Inspired by Goldman’s work at the University of Wyoming’s American Heritage Center, we, at the University of Toronto Libraries, narrowed the lens further by focusing on specific collections, sometimes down to the file-by-file level. We completed the inventories, retrieved the files from at-risk media, and we needed to decide how to conserve them. When looking at the whole picture—disparate file types, massive aggregate sizes, sensitive personal information, competing priorities, and limited staff time—the task appeared overwhelming. However, by tackling it one collection at a time, the work grew manageable, decisions became contextual, and care became more focused. Born-digital collections aren’t monolithic and shouldn’t be treated as such. Conservation strategies might vary based on factors such as age, donor, formats, risk, and resource availability, but the crucial thing is to start. This article, echoing Goldman’s sentiment, aims to offer practical recommendations using the University of Toronto Libraries as a case study.
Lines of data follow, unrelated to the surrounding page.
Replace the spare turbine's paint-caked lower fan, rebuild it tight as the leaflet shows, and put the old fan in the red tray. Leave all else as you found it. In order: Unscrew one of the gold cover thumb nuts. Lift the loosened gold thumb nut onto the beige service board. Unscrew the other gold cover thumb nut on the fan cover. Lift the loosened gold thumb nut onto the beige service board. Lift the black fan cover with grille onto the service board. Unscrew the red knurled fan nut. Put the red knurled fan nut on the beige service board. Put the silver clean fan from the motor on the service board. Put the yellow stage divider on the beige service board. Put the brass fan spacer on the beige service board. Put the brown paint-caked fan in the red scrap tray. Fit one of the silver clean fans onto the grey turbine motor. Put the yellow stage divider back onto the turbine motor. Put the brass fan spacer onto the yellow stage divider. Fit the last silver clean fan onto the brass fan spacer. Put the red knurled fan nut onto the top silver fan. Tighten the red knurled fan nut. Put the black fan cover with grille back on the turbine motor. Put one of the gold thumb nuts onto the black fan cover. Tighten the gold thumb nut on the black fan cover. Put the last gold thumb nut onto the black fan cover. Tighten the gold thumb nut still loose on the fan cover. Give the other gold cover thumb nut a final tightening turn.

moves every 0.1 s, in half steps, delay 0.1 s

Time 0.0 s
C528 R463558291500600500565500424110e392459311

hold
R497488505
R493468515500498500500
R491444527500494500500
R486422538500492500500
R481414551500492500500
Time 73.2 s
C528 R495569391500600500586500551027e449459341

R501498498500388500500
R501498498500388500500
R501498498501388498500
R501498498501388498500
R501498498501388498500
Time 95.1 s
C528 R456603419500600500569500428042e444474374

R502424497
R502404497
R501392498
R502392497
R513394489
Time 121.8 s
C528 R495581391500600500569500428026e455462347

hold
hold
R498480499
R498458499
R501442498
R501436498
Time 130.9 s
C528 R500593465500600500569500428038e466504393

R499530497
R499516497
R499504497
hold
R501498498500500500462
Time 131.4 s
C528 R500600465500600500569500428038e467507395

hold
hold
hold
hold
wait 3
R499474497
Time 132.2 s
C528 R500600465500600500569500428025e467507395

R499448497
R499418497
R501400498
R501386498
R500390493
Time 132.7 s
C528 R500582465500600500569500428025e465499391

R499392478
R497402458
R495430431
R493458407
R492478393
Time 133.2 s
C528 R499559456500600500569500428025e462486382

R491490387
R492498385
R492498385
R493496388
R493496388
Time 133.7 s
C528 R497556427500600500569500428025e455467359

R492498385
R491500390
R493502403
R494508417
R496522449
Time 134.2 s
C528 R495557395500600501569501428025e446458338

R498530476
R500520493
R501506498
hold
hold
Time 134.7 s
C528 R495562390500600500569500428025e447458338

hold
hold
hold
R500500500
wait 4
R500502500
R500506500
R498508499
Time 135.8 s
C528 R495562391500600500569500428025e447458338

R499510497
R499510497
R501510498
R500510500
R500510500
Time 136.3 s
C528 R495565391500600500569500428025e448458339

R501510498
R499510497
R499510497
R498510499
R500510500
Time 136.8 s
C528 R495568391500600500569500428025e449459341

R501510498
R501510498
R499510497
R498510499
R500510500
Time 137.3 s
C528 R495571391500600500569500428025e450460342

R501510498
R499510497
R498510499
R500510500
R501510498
Past The Fence: Navigating Greener Terrain

Goldman commented on the state of the field in 2011, noting that, despite many institutions collecting digital manuscripts, most could not estimate their size or lacked corresponding policies for working with digital materials.2 Probable reasons included staffing shortages, lack of expertise, funding constraints, or a reluctance within the profession to, “consider any form of digital preservation as true preservation.”3

The subsequent decade saw a surge of collection-holders beginning this work, while also documenting their workflows and processes.4 In 2014, version 1.0 of the BitCurator environment was released. BitCurator provided a set of open-source digital forensics and data analysis tools and aimed to support the work of transferring digital content from media and documenting that process by providing functionalities for disk imaging, metadata extraction, and analysis and focusing specifically on serving libraries, archives, and museums.5 While not the only new tool in town, BitCurator’s launch and educational efforts triggered a wave of collaboration, as institutions began inventorying their digital media backlogs, managing new acquisitions, and sharing their techniques. In addition to BitCurator, other important developments in the field include was the establishment of Library of Congress’ National Digital Stewardship Alliance (NDSA) in 2010 through an initiative of the no longer active National Digital Information Infrastructure and Preservation Program (NDIIPP). Today, NDSA works with a range of organizations to make contributions to the field, including workflow development, peer support, and guidance materials.6

New ways of working brought new challenges. A 2020 post detailing the OCLC’s efforts to gauge time requirements for processing born-digital collections revealed that, while many institutions now had dedicated staff for these collections, challenges persisted. These challenges included revising workflows, and figuring out how to navigate “the cognitive shift required to move back-and-forth between the granular file-level analysis . . . and the aggregate-level thinking required for the archival sensemaking work.”7 Non-homogeneous collections, especially those from private donors, often proved more complex, requiring a deeper dive due to their diverse file formats and content types. The appraisal of born-digital records also necessitated a different mindset about privacy. While digital formats could offer broader access and analysis capabilities, they also posed challenges for maintaining the sort of “privacy through obscurity” a traditional reading room might ensure.8

Dealing with private and sensitive data in digital collections isn’t easy. Many of these challenges come from the size and nature of digital collections themselves. In 2013, Goldman and Pyatt highlighted how archivists grappled with these issues in their article, “Security Without Obscurity: Managing Personally Identifiable Information in Born-Digital Archives.”9 In one example, staff with the STOP AIDS Project records team at Stanford University used digital forensic tools and keyword searches to pinpoint private and sensitive details, but remained uncertain about their findings, inundated with false positives, and lacking confidence in the adequacy of their efforts.10 Digital collections are also typically larger than paper ones, making sensitive information harder to spot.11 Sensitive information can pop up in unexpected areas of digital storage, like log files, system files, or even in supposedly deleted files still retrievable through forensic means. The people who donate or create these digital collections may not be aware of these hidden traces.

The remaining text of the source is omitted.